Man, I was turning into a pansy.

But I didn’t care. Not when it came to her.

“It’s the same for you?” she asked.

My answer was to bring our mouths together again…and again. The touch was like tapping into the Source, sending lightning straight to the soul. The kiss deepened until there was no me, no her. It was just us, and it wasn’t enough—could never be enough.

I was moving without realizing it, and the next thing I knew we were on the bed and she was right where I wanted her—in my lap. And then she was beside me on the bed, and my heart was doing crazy crap in my chest. Such a human thing, but it was happening.

Kat breathed heavily. “This doesn’t change anything I’ve done. All of this is still my fault.”

Placing my hand on her stomach, I moved so close I was practically attached to her. And I wanted to be in so many different ways. “It’s not all your fault. It’s all of ours. And we’re in this together. We’ll face whatever is waiting for us together.”

“Us?”

I nodded, working on the buttons of her sweater. Some of them were buttoned incorrectly, and I laughed. Only Kat could have trouble putting clothes on correctly and somehow make it sexy. “If there is anything, there is us.”

Kat lifted her shoulders, and helped me get her out of the damn thing.

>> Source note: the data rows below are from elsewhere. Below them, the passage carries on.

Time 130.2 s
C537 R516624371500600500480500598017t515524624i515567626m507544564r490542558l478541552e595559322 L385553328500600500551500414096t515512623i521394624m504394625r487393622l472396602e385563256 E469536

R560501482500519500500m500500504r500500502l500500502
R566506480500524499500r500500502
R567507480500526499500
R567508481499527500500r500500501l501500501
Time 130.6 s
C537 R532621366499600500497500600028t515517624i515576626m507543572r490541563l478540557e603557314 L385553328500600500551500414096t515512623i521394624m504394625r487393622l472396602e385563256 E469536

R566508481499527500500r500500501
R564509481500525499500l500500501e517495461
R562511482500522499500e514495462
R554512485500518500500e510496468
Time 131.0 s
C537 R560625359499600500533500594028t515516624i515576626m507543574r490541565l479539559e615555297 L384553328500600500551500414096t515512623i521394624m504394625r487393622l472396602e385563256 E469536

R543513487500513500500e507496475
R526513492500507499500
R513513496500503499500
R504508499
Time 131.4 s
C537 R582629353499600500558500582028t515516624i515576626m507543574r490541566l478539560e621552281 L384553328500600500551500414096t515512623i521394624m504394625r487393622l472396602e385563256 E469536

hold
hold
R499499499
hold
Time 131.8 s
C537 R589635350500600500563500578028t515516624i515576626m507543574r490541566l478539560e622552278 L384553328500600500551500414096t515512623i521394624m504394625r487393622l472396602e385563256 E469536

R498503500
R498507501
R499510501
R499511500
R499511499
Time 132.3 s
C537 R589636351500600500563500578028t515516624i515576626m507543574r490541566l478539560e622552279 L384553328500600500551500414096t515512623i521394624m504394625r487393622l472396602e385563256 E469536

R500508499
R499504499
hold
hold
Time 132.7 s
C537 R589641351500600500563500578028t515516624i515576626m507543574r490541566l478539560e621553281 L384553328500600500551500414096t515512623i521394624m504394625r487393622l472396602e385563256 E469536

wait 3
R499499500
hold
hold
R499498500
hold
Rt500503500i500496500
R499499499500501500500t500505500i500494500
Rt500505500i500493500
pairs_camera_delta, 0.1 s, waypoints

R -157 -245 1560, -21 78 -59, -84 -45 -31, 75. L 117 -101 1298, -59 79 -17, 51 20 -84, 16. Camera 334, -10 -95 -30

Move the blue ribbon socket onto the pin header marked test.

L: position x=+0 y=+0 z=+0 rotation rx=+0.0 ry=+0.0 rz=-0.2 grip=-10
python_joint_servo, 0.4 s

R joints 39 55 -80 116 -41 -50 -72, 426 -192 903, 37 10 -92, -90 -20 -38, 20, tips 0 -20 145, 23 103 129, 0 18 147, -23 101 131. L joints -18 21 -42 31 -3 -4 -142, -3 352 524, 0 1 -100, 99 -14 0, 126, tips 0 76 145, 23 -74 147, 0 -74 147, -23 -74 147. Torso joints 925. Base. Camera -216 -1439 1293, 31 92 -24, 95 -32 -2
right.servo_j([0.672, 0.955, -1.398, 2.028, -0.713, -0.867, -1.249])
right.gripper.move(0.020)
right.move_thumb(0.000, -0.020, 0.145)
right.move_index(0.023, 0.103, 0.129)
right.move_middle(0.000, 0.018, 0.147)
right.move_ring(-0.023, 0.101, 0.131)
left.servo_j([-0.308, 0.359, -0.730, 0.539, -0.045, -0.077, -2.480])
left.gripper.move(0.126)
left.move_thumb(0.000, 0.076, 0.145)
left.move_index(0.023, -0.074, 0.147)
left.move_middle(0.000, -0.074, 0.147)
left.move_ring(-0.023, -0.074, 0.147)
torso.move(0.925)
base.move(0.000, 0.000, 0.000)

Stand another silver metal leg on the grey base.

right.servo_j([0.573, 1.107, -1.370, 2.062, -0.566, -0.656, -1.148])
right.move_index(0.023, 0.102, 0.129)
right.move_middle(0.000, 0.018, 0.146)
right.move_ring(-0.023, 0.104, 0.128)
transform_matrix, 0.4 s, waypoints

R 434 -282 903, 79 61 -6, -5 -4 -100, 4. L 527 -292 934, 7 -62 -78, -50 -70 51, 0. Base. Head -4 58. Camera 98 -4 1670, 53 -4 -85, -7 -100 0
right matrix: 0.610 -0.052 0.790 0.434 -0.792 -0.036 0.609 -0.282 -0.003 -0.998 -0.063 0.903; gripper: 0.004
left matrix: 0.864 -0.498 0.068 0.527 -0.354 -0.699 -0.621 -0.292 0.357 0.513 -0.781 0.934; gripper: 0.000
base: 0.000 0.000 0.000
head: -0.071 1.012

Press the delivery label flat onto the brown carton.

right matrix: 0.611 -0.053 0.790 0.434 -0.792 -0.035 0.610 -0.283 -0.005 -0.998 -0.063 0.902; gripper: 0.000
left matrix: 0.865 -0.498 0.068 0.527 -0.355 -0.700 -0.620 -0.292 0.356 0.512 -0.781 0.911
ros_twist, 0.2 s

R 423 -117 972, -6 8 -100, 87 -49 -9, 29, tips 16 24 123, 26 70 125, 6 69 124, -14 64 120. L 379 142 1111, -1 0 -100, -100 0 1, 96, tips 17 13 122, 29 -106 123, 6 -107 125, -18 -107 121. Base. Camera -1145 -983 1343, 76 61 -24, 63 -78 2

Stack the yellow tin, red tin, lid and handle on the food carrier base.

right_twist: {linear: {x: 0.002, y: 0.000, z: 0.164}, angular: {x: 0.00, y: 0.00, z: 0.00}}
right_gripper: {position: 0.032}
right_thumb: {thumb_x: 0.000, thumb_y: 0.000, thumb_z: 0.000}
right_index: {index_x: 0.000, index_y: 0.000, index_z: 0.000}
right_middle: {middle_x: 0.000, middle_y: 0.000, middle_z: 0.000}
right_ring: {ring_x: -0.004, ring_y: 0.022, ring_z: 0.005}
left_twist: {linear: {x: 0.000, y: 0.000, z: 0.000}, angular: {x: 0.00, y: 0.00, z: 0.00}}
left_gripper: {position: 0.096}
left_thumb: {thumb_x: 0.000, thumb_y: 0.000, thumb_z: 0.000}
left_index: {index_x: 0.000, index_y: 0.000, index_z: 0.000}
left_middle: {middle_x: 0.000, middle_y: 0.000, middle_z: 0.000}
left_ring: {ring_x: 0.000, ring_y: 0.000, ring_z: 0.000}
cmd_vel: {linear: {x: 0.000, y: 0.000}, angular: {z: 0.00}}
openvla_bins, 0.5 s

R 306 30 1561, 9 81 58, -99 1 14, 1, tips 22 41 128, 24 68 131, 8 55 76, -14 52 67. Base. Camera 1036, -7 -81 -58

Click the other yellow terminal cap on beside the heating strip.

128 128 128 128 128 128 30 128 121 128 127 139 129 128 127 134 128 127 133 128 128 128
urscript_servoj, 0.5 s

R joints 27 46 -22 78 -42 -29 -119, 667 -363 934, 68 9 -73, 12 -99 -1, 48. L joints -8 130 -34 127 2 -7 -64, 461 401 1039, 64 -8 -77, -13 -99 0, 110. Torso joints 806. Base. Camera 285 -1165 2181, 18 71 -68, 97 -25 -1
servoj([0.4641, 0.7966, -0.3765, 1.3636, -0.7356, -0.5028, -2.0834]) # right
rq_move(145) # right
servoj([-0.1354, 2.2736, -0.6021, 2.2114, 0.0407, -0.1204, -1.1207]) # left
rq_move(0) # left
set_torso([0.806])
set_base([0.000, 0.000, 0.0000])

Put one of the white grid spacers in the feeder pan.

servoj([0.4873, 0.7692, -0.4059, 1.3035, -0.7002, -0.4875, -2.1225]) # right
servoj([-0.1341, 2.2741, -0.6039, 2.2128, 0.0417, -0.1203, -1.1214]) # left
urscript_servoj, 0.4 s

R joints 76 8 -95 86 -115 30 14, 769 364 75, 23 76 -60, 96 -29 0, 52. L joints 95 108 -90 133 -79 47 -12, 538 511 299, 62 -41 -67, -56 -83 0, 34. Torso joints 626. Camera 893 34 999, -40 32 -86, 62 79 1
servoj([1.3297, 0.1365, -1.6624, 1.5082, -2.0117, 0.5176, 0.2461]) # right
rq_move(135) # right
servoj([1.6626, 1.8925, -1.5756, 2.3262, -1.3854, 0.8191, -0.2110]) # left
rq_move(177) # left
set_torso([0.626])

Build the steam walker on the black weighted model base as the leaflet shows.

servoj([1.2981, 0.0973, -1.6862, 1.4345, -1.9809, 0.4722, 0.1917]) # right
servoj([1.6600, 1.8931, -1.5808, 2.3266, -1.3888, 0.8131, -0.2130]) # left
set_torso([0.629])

Good. She was on board with where this was heading. “And what does ’us’ really mean?”

“You and me.” I moved down, tugging off her boots.

“No one else.”

Her cheeks flushed as she pulled off her socks and lay back down. Jesus, she still had on way too many clothes. “I…I kind of like the sound of that.”

“Kind of?” Bull. Shit. I slipped my hand down her stomach, to the hem of her shirt and underneath. I bit down on the inside of my cheek. The minor burn of pain did nothing. I loved the way her skin felt like satin. “Kind of isn’t good enough.”